Example Question #1 : Operations And Algebraic Thinking

Complete the table below using the equation \(\displaystyle y=10x+4\)

Screen shot 2015 07 27 at 8.52.55 am

Possible Answers:

\(\displaystyle 172\)

\(\displaystyle 162\)

\(\displaystyle 164\)

\(\displaystyle 174\)

Correct answer:

\(\displaystyle 164\)

Explanation:

We need to use both the equation and the table to answer this question. We are looking for the corresponding \(\displaystyle y\) value for \(\displaystyle x=16\).

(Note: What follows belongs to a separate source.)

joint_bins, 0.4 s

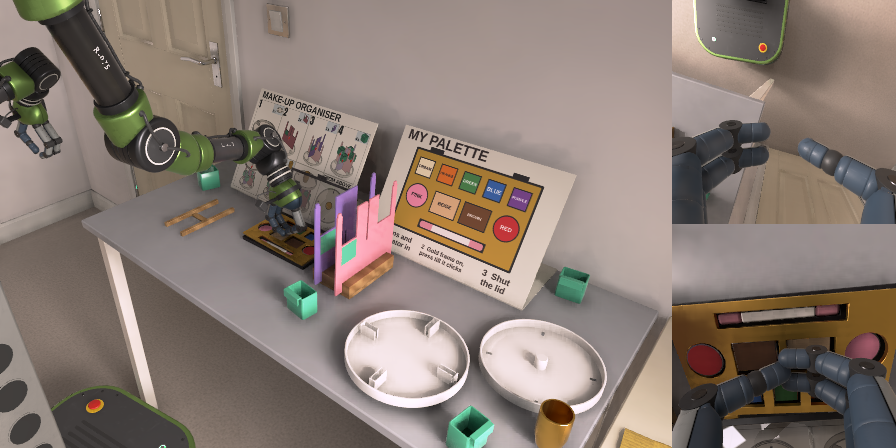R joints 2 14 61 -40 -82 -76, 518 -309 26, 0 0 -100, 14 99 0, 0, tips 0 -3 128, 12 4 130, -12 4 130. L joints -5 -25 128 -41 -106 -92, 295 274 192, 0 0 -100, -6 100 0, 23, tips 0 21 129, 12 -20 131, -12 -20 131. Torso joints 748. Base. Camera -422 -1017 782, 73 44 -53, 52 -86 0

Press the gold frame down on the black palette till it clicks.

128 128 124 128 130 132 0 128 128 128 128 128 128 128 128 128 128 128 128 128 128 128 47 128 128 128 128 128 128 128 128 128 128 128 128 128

We can plug \(\displaystyle 16\) into the \(\displaystyle x\) in our equation to solve for \(\displaystyle y\).

\(\displaystyle y=10(16)+4\)

\(\displaystyle y=160+4\)

\(\displaystyle y=164\)

Example Question #2 : Operations And Algebraic Thinking

Sally drank \(\displaystyle \frac{1}{12}\) of the milk and Sam drank \(\displaystyle \frac{2}{3}\). What fraction of the milk did they drink? 

Possible Answers:

\(\displaystyle \frac{1}{2}\)

\(\displaystyle \frac{5}{7}\)

\(\displaystyle \frac{3}{4}\)

\(\displaystyle \frac{3}{15}\)

Correct answer:

\(\displaystyle \frac{3}{4}\)

Explanation:

\(\displaystyle \frac{1}{12}+\frac{2}{3}\)

In order to solve this problem, we first need to make common denominators. 

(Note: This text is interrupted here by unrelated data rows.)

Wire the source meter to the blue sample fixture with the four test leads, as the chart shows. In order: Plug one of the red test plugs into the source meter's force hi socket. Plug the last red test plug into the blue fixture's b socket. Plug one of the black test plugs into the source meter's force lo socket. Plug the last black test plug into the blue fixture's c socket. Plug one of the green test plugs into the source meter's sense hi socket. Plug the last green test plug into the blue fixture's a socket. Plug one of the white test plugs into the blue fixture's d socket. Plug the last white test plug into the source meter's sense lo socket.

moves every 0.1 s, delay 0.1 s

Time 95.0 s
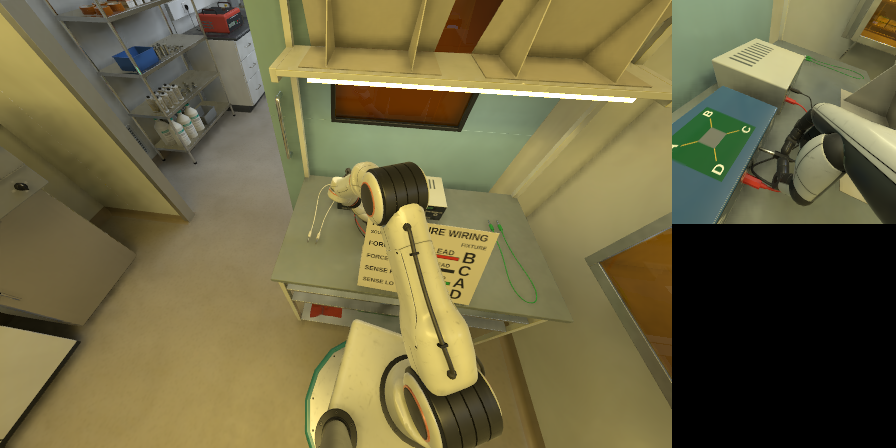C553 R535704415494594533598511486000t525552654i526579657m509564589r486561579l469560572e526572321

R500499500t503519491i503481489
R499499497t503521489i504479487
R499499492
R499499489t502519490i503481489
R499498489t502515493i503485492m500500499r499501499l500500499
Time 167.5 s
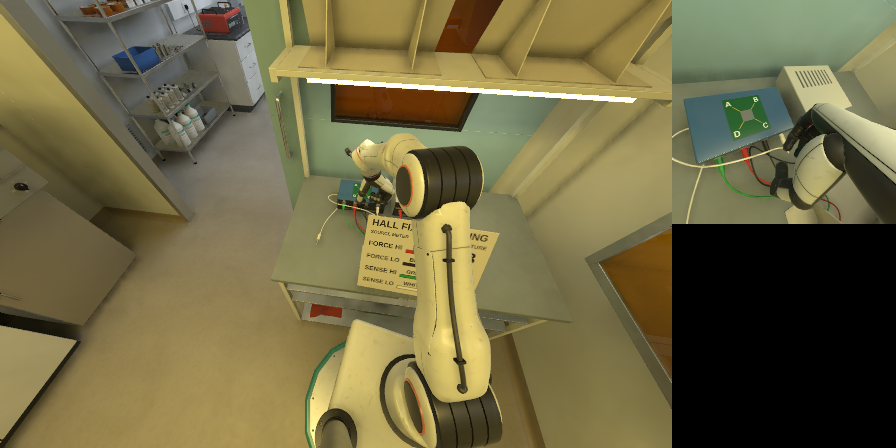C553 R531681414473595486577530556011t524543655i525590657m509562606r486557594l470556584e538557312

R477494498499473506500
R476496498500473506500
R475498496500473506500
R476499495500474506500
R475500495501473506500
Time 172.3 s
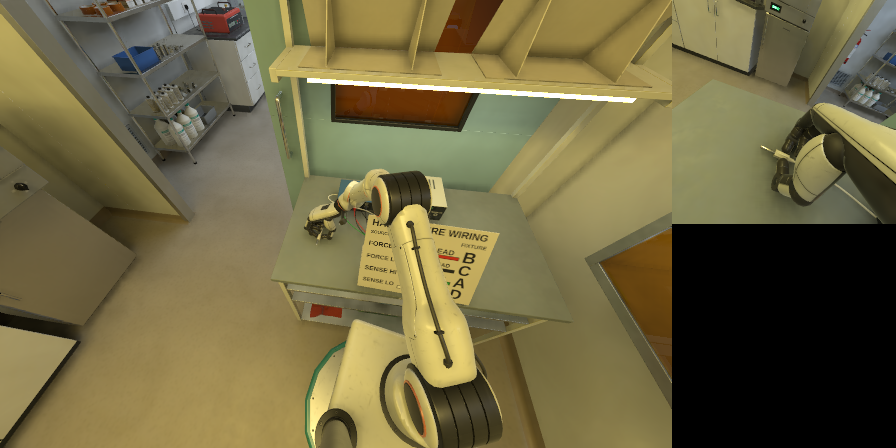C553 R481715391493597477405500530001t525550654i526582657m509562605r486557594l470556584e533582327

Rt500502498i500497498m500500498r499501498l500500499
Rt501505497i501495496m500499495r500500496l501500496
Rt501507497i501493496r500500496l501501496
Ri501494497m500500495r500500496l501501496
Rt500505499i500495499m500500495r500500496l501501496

\(\displaystyle \frac{2}{3}\times\frac{4}{4}=\frac{8}{12}\)

Now that we have common denominators, we can add the fractions. Remember, when we add fractions, the denominator stays the same, we only add the numerator. 

\(\displaystyle \frac{1}{12}+\frac{8}{12}=\frac{9}{12}\)

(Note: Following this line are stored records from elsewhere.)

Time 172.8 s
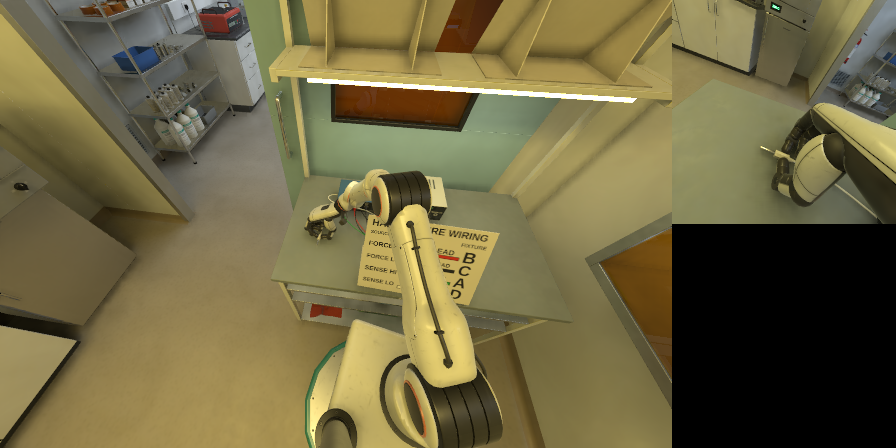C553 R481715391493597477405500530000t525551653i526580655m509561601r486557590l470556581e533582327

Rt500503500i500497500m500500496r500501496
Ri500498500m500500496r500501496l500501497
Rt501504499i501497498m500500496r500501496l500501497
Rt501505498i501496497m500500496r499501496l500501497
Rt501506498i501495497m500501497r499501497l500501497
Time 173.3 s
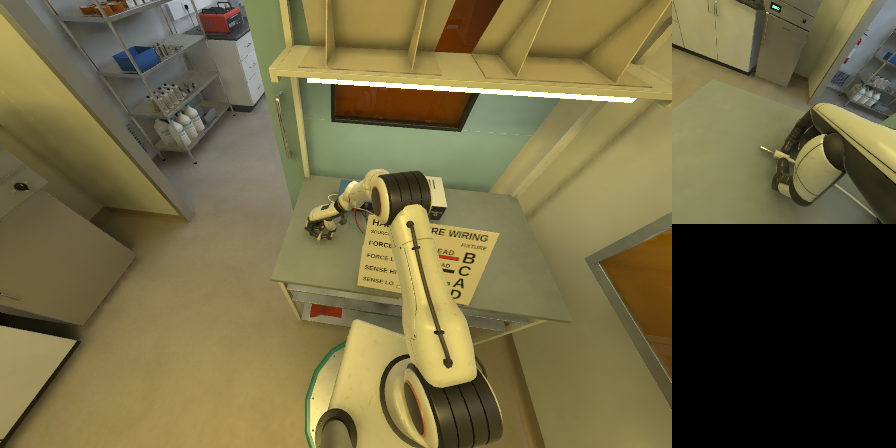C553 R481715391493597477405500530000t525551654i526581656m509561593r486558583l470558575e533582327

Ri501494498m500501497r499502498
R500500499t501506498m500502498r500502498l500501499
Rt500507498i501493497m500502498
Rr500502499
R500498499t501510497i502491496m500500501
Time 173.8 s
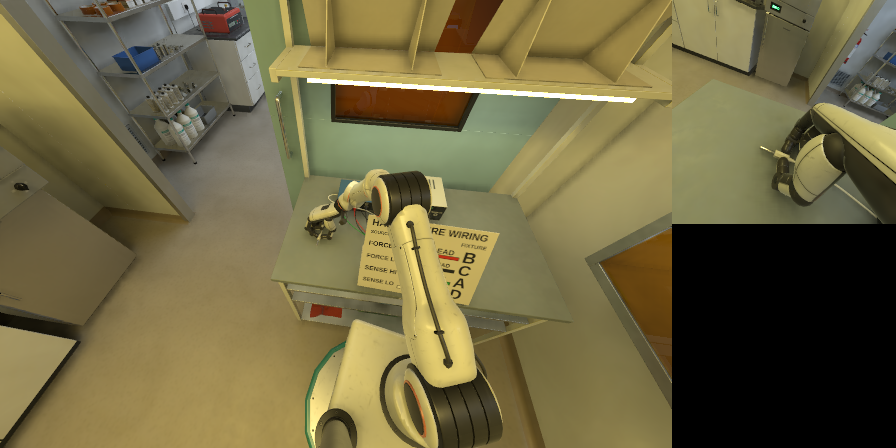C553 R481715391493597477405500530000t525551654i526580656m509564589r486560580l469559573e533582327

\(\displaystyle \frac{9}{12}\) can be reduced by dividing \(\displaystyle 3\) by both sides. 

\(\displaystyle \frac{9}{12}\div \frac{3}{3}=\frac{3}{4}\)

Example Question #3 : Operations And Algebraic Thinking

David ate \(\displaystyle \frac{3}{12}\) of the pizza and Alison ate \(\displaystyle \frac{1}{3}\) of the pizza. How much of the pizza did they eat? 

Possible Answers:

\(\displaystyle \frac{4}{15}\)

\(\displaystyle \frac{6}{12}\)

\(\displaystyle \frac{7}{12}\)

\(\displaystyle \frac{1}{2}\)

Correct answer:

\(\displaystyle \frac{7}{12}\)

Explanation:

\(\displaystyle \frac{3}{12}+\frac{1}{3}\)

In order to solve this problem, we first need to make common denominators. 

\(\displaystyle \frac{1}{3}\times\frac{4}{4}=\frac{4}{12}\)

Now that we have common denominators, we can add the fractions. Remember, when we add fractions, the denominator stays the same, we only add the numerator. 

\(\displaystyle \frac{3}{12}+\frac{4}{12}=\frac{7}{12}\)

Example Question #1 : Numbers And Operations

Round \(\displaystyle 427.127\) to the nearest tenth.

Possible Answers:

\(\displaystyle 427.13\)

\(\displaystyle 427.1\)

\(\displaystyle 430\)

\(\displaystyle 427.2\)

Correct answer:

\(\displaystyle 427.1\)

Explanation:

When we round a number to the nearest tenth we look to the hundredths place to tell us if we round up or down.

\(\displaystyle 427.1{\color{Blue} 2}7\)

If the number in our hundredths place is \(\displaystyle 5\) or greater, we round up. If the number in the hundredths place is \(\displaystyle 4\) or less, we round down. When we round up, the number in the hundredths place increases by \(\displaystyle 1\) and all the other numbers to the right become \(\displaystyle 0\). When we round down, the number in the hundredths place stays the same and all the other numbers to the right become \(\displaystyle 0\).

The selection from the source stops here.